If the conclusions obtained from the CP-4 results in section 5a are correct, then, according to the plots of R_at, either the observed or the retrieved ones, we may expect to see poorly retrieved radial winds throughout the northwest–southeast-oriented region. To confirm this expectation, parameter R(rad), defined in (13), is displayed in Fig. 19. One does see a narrow band of bad values stretching from the northwest corner to the southeast corner. As for the tangential winds, they should be recovered reasonably well everywhere in the domain, because ratio R_at is found to be large enough (>0.5) for the entire area (see Figs. 17 and 18). This is also confirmed by R(azi), shown in Fig. 20. It should be pointed out that no negative R(azi) is spotted in Fig. 20, which implies that the wind directions at all points are correctly retrieved. However, in the northwest–southeast-oriented region in which the radial winds are improperly retrieved, the magnitude of R(azi) ranges from approximately 0.60 to 0.65. By definition, from (14), this is equivalent to saying that at these points only 75%–85% of the true azimuthal winds are reproduced. This explains the underestimation of the azimuthal winds shown in Table 1.

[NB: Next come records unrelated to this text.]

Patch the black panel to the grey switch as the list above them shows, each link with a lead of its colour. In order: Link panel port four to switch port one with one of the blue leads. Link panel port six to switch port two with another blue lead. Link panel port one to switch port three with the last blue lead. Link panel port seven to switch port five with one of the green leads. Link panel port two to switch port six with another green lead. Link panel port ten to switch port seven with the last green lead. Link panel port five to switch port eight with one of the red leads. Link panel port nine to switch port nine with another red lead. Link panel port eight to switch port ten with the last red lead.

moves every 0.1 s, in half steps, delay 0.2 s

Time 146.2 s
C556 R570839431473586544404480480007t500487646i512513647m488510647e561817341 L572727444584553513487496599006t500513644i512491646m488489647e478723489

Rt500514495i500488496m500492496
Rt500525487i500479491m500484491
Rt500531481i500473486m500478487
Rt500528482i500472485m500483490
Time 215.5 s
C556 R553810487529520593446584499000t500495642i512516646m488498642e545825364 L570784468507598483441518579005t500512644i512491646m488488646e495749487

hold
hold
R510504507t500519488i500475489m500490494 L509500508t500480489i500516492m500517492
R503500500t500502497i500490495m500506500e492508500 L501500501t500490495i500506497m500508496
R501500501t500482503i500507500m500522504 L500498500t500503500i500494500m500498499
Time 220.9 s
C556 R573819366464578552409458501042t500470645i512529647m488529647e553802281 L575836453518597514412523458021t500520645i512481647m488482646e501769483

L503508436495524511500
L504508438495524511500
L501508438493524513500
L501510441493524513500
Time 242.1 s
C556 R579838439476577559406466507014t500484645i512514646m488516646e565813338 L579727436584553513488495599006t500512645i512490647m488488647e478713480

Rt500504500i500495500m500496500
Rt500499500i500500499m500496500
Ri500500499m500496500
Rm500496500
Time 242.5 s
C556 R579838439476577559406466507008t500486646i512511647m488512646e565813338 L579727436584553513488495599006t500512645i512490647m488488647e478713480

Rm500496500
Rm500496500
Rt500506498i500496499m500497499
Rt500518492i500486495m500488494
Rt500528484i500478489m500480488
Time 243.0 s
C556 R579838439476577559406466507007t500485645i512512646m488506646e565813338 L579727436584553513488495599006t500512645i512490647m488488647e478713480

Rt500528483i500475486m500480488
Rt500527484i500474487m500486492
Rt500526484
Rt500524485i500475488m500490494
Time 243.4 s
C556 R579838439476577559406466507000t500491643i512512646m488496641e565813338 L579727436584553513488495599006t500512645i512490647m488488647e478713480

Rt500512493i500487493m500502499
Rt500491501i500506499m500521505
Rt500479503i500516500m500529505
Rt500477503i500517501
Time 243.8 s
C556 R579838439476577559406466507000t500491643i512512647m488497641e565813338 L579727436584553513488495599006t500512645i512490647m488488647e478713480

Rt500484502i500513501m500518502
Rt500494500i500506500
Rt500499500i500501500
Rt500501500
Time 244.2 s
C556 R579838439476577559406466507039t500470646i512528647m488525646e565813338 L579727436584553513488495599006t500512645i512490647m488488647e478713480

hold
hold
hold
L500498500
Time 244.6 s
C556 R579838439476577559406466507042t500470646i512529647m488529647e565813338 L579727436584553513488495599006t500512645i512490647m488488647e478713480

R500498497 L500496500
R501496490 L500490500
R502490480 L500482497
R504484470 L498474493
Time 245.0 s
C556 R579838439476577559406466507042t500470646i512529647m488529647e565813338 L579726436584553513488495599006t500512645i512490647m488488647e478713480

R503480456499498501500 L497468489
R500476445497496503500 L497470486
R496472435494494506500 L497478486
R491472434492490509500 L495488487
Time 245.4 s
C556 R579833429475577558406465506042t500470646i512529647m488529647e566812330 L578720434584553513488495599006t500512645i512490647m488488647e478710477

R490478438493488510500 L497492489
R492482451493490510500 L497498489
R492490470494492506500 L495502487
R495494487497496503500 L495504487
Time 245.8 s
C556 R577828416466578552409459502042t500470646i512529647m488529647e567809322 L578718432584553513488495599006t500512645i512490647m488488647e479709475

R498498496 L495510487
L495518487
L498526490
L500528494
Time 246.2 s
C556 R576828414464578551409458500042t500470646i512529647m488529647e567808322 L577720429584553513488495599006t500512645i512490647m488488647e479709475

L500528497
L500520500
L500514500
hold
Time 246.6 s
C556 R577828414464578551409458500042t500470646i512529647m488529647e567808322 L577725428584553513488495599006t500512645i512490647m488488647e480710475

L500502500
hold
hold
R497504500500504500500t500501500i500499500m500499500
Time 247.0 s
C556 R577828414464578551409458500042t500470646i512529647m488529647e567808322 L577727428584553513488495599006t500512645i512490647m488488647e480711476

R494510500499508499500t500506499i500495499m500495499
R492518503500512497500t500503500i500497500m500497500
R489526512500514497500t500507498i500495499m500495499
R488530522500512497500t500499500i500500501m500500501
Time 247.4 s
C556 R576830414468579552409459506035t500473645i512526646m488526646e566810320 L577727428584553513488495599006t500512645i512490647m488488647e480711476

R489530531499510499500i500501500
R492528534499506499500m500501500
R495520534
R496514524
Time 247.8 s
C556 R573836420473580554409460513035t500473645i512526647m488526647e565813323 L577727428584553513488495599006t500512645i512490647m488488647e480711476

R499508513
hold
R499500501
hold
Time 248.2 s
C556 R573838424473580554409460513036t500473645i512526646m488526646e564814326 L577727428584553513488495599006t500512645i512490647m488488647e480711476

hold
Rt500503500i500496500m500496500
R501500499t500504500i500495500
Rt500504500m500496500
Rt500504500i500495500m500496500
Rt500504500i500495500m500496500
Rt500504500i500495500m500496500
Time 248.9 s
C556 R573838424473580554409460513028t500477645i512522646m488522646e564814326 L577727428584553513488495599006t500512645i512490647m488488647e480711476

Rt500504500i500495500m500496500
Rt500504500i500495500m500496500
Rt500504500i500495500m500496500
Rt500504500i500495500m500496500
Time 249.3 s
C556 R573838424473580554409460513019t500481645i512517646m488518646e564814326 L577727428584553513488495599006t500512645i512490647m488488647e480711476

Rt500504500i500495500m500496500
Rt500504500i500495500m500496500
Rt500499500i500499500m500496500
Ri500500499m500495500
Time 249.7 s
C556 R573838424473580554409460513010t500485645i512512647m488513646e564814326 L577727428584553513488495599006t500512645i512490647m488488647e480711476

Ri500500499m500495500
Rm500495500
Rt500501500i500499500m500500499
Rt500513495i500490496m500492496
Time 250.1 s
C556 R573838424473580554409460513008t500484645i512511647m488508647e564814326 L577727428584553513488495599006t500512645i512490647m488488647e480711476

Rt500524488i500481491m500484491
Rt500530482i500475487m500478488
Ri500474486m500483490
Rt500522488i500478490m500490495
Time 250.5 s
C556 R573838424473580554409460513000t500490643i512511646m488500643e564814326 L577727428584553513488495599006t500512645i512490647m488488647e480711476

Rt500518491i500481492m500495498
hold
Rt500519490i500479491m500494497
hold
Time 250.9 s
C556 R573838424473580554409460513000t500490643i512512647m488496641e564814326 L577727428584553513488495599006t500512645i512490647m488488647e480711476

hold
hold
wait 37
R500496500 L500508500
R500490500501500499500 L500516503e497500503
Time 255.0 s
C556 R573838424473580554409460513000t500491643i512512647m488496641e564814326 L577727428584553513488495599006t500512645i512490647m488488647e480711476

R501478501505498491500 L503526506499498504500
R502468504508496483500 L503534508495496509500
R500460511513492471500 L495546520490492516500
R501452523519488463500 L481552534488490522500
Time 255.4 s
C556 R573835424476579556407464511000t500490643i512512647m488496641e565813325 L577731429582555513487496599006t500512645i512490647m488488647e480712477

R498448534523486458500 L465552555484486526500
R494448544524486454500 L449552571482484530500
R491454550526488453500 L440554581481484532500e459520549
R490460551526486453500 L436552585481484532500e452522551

The above discussion of the CP-4 and TOGA results does shed some light on the performance of L99. However, this comparison may not be appropriate because the CP-4 radar is distinct from the TOGA radar, not only in terms of the geographic locations but also hardware configuration. As indicated by Wang et al. (1990), for example, the CP-4 radar has a narrower beam width (1.02°) and a stronger peak power (400 kW) and is more sensitive to echoes (the minimum detectable reflectivity is −16 dBZ). Thus, the performance and quality of their measurements must be different, and the conclusions reached in the previous sections should be applied with caution. In the next section, another approach is used to investigate how the radar location affects the retrievals.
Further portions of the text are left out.